Class Configuration 800 creates an instance of a course offering with its Organization Configuration 300 so that a class is associated with its organization. User Configuration 900 is onboarding of users and associated email address and password. Instructor Configuration 1000 creates instructors associated with the Organization Configuration 300 and the User Configuration 900 so that an instructor is associated with a login and an organization. Learner Configuration 1100 creates learners associated with the Organization Configuration 300 and the User Configuration 900 so that a learner is associated with a login and an organization.
Instructor Class Assignment 1200 associates the Instructor Configuration 1000 with the Class Configuration 800. Learner Class Assignment 1300 associates the Learner Configuration 1100 with the Class Configuration 800. Probe Configuration 1400 creates the set of assessments (probes) for the Dictionary Configuration 600. Probe Item Configuration 1500 creates the individual list of words associated with the Probe Configuration 1400. Dictionary Class Assignment 1600 associates the Dictionary Configuration 600 and the Probe Configuration 1400 with Class Configuration 800.
The RAG LLM Content Loading 2600 module represents a pivotal innovation in the vocabulary assessment system, providing an intuitive interface that allows administrators to load supplemental instructional content directly into the system. This content is then meticulously tagged with the appropriate vocabulary words, creating a rich, contextually relevant repository that the Retrieval Augmented Generation (RAG) Large Language Model (LLM) chatbot can draw from to deliver precise and impactful educational support. This feature is not merely a content management tool; it is integral to the system's ability to deliver personalized, curriculum-aligned interventions that are tailored to the specific needs of each learner.

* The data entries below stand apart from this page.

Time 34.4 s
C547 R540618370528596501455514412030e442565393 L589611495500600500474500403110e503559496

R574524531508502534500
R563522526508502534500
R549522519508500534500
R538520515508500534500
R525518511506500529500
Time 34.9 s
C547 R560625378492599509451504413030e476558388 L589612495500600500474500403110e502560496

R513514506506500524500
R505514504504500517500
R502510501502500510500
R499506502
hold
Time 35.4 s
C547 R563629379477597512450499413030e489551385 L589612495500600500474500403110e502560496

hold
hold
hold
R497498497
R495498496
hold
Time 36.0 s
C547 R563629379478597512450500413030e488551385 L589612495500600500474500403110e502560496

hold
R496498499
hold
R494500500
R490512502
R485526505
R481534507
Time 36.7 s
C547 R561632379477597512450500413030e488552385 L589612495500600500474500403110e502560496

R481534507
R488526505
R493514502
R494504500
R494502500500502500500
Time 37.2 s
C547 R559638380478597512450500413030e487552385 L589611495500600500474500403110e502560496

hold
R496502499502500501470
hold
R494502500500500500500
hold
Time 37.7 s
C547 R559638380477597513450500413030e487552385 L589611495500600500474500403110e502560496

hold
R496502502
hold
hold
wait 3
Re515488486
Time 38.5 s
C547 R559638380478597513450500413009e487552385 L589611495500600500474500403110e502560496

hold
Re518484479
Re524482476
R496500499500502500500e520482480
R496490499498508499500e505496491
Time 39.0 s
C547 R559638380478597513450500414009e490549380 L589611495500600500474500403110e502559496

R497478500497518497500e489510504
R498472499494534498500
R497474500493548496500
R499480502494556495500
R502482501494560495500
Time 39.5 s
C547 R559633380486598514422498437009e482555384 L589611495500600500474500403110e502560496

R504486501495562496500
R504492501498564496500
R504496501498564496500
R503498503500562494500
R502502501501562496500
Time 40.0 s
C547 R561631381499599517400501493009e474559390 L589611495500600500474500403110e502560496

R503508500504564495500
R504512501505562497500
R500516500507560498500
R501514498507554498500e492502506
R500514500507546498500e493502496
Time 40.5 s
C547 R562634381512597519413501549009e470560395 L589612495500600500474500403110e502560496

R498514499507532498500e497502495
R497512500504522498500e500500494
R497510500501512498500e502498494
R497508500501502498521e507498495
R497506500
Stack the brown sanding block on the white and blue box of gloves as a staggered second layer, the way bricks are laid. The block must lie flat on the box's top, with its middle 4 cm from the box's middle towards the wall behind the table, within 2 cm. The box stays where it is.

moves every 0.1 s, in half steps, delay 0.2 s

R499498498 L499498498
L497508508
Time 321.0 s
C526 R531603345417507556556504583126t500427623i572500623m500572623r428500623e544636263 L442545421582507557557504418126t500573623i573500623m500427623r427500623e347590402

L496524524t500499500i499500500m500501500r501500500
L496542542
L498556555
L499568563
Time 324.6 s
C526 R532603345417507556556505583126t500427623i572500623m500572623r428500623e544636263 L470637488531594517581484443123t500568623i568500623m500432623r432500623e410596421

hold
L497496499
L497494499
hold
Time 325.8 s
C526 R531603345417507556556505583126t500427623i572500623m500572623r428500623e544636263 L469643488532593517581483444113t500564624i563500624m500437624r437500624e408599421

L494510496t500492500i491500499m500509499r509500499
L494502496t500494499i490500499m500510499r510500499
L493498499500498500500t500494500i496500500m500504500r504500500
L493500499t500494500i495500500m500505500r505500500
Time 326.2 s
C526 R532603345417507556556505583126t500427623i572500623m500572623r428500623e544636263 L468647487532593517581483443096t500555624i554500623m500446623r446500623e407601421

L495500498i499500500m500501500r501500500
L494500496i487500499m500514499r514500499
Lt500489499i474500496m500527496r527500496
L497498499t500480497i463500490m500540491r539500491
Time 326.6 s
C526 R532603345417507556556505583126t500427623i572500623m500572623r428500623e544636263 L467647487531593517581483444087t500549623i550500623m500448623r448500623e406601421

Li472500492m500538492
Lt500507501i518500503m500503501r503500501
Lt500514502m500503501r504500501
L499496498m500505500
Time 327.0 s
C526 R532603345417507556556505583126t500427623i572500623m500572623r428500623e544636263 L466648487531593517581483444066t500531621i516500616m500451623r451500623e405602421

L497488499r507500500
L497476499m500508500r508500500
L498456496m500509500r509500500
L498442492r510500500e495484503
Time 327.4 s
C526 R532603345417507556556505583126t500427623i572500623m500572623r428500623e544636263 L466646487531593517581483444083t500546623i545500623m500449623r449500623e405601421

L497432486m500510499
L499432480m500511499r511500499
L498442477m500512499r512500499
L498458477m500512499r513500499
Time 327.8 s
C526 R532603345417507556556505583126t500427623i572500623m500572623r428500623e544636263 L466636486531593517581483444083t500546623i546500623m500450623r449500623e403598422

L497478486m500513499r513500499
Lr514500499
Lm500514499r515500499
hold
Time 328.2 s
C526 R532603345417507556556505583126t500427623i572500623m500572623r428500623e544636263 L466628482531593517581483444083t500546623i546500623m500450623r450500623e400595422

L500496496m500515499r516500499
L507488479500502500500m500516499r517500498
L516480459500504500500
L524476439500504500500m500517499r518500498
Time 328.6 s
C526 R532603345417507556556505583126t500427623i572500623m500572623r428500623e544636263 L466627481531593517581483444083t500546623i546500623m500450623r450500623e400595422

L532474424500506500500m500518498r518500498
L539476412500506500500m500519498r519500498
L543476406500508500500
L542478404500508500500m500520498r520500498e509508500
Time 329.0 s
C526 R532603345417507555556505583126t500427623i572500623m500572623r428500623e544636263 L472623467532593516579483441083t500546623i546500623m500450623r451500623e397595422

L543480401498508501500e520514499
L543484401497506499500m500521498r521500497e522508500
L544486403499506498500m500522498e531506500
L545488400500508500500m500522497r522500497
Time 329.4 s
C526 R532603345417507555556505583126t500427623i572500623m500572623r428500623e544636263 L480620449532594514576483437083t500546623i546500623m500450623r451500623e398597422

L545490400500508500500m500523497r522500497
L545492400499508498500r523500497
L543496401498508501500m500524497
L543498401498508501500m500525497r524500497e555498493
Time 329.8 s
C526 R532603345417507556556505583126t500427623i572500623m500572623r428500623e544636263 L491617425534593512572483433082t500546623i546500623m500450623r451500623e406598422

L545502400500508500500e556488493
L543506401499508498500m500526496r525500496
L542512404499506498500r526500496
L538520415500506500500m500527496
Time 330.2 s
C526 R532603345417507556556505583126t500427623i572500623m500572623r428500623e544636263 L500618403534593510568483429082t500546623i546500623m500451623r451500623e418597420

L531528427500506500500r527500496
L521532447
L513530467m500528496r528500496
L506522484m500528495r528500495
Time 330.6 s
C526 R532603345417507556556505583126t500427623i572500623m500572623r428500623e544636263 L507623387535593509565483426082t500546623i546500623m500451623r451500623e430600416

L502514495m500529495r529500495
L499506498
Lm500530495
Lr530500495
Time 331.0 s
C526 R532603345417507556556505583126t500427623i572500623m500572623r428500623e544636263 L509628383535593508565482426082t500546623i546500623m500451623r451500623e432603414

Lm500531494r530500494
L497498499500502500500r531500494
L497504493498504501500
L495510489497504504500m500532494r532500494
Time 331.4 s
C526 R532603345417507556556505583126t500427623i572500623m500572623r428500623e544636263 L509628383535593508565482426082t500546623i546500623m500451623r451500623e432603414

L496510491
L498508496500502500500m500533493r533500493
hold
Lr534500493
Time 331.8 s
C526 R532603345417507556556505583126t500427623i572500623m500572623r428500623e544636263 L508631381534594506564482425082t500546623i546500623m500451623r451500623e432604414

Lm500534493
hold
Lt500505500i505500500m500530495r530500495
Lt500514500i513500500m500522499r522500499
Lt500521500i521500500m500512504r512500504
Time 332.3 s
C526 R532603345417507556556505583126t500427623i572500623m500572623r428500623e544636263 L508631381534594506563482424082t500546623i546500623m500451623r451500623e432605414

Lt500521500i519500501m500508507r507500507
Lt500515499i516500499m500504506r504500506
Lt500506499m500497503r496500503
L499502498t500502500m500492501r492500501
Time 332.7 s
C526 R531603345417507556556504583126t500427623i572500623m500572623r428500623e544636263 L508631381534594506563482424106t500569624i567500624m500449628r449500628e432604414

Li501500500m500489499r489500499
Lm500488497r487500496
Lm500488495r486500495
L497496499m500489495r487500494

A key novel aspect of the RAG LLM Content Loading 2600 is its dynamic integration with the system's hierarchical taxonomy. As administrators load supplemental content, the RAG LLM Content Loading 2600 module automatically scans the content for embedded vocabulary terms. Embedded vocabulary terms are identified by comparing the terms within the supplemental content to the existing vocabulary words stored in the system's dictionaries, which have been previously loaded by administrators and/or instructors for the relevant courses and subjects. Upon identifying these terms, the system searches the hierarchical taxonomy and aligns the supplemental resources with the corresponding educational objectives, subjects, and courses. This process automates the tagging of content, ensuring that it is correctly assigned to the relevant courses without requiring manual input. For example, when content related to “Nursing Ethics” is uploaded, the system scans for relevant vocabulary, cross-references the taxonomy, and automatically assigns the content to the appropriate educational modules within the School of Nursing. This seamless integration eliminates the need for manual alignment and ensures that the supplemental resources are directly linked to the instructional framework. This level of automation and contextual alignment contrasts sharply with traditional systems, where content tagging and alignment typically require significant manual effort, leading to inefficiencies and potential misalignment with course objectives.
Another novel benefit of the RAG LLM Content Loading 2600 is its ability to continuously update and expand the chatbot's knowledge base in real-time. As new instructional materials are introduced-whether they are new research articles, updated textbooks, or additional learning resources-administrators can quickly incorporate these into the system. This allows the chatbot to remain aligned with the most current educational standards and practices, providing students with the most up-to-date information and instructional support. This dynamic updating process contrasts sharply with traditional online assessment systems, where the content repositories often remain static and become outdated over time, limiting their effectiveness in supporting ongoing student learning.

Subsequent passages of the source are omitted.